RICHMOND - If your organization's passion is making a difference in your community and you want to save lives, consider applying for a highway safety grant from the Virginia Department of Motor Vehicles (DMV). Grants allow Virginia-based law enforcement agencies, nonprofit organizations, state and local government agencies and colleges and universities to implement innovative programs and campaigns aimed at preventing and reducing traffic fatalities, injuries and crashes in Virginia.
Interested applicants may apply between February 1 - 28, 2023, and are required to complete a grant application training course. Workshops begin in January 2023. For information about the course, guidelines for grant applications and access to the application, contact the DMV program manager in your area.
Grant-funded programs strive to increase seat belt use; decrease speeding; prevent drunk, drugged, drowsy or distracted driving; or promote motorcyclist, pedestrian, bicyclist, teen or senior driver safety. Objectives to measure the initiative's effectiveness are required, and funding is determined by the potential impact on these established performance objectives. Applications for programs that include Virginians of various cultures and ethnicities are encouraged. More information is available online.
Approved applications will receive funding from October 1, 2023 through September 30, 2024. Applicants participate on a cost-reimbursement basis.

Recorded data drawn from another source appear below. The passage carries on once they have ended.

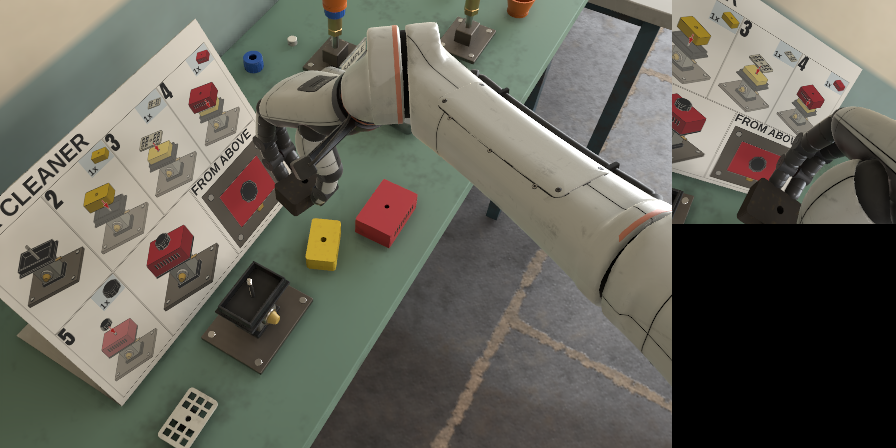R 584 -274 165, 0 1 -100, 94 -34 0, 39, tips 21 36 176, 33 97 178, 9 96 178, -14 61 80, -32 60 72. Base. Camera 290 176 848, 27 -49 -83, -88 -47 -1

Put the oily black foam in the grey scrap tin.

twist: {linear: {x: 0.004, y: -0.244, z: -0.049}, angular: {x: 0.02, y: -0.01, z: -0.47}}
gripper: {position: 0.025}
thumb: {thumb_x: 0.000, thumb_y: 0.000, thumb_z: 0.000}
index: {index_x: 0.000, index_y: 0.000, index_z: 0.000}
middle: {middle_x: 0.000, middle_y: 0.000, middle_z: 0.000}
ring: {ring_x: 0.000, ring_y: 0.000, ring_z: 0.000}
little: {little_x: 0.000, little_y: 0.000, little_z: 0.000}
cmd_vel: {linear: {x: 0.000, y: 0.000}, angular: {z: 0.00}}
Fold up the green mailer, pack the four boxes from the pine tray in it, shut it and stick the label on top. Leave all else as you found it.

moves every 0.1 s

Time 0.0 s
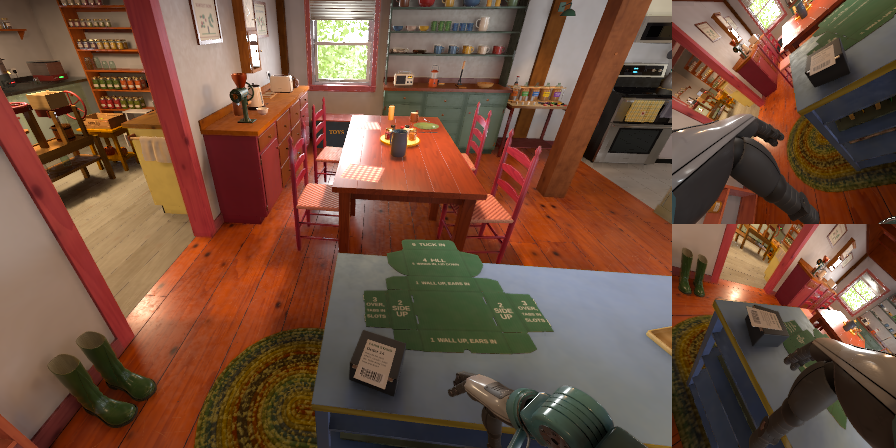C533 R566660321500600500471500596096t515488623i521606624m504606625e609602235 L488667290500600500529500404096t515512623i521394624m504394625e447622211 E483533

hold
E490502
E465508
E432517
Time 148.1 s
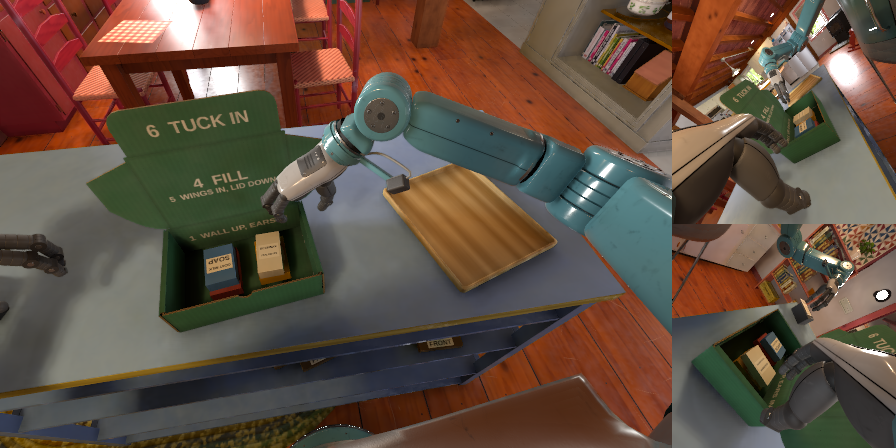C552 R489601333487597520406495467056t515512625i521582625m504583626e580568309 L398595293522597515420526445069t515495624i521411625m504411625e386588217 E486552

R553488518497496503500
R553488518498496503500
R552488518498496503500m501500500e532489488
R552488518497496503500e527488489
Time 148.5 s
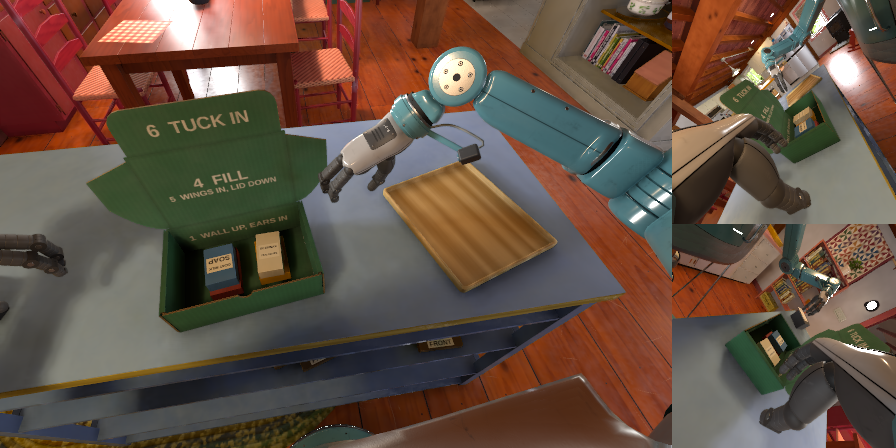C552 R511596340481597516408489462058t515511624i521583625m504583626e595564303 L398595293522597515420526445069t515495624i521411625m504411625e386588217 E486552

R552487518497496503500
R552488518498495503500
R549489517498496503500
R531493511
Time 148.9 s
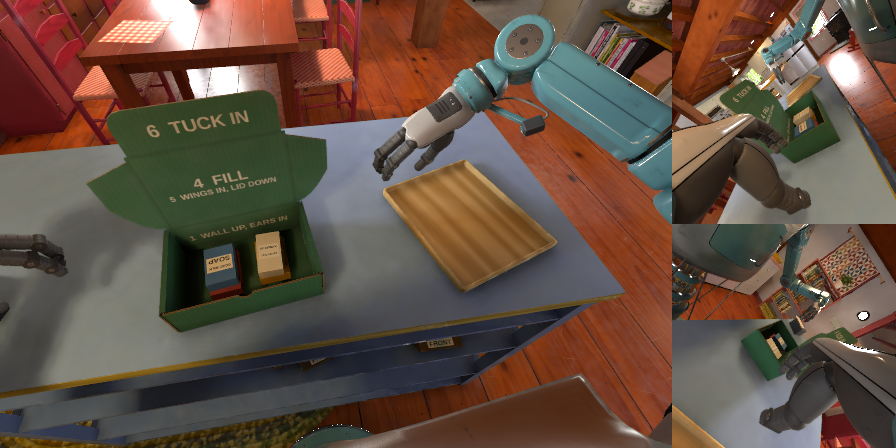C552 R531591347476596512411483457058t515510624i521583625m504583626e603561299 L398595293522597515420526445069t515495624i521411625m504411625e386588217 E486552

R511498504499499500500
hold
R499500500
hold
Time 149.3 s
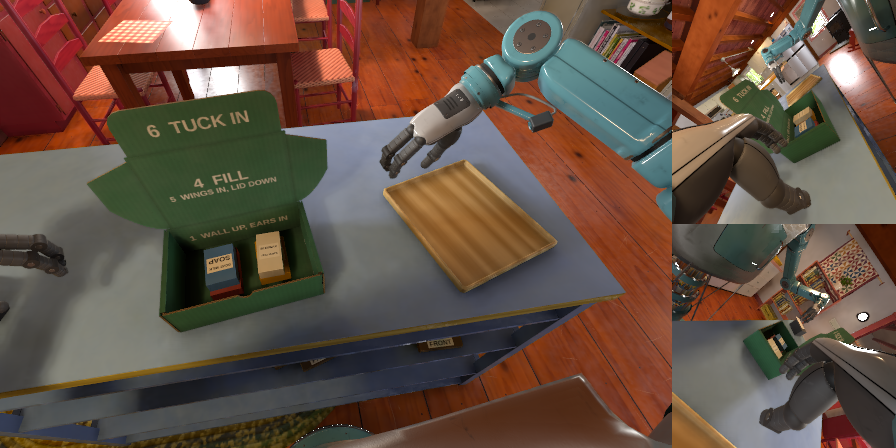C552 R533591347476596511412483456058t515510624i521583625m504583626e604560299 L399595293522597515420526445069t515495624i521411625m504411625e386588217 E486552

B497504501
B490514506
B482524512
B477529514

Here are three examples of grant-funded projects:
- A local law enforcement agency provides high-visibility enforcement (HVE) of alcohol-related traffic laws, including checkpoints and saturation patrols, to combat drunk driving crashes, injuries and fatalities. The agency evaluates the crash data in its locality, including where and at what times of day the most incidents occur, and forms an HVE plan based on the data.
- Through VCU Health's GR-ACY (Get Real-About Choices and Consequences for You) education and prevention program, participants glean the knowledge of various trauma center roles, including physicians, nurses, social workers, chaplains, and local law enforcement. Following the observational experience, each participates in simulation activities to reinforce the consequences of impaired driving. For Fiscal Year 2022, 76 individuals completed the GR-ACY program. This is an increase of 32% over previous years.
- Street Smart is a pedestrian and bicycle safety public awareness campaign in northern Virginia. Paid advertising displays on buses, at bus stops and bus shelters, on gas pump toppers and through social media, while law enforcement agencies spend overtime hours enforcing pedestrian and bicycle traffic laws, all at the end of Daylight Saving Time when incidents tend to be most frequent.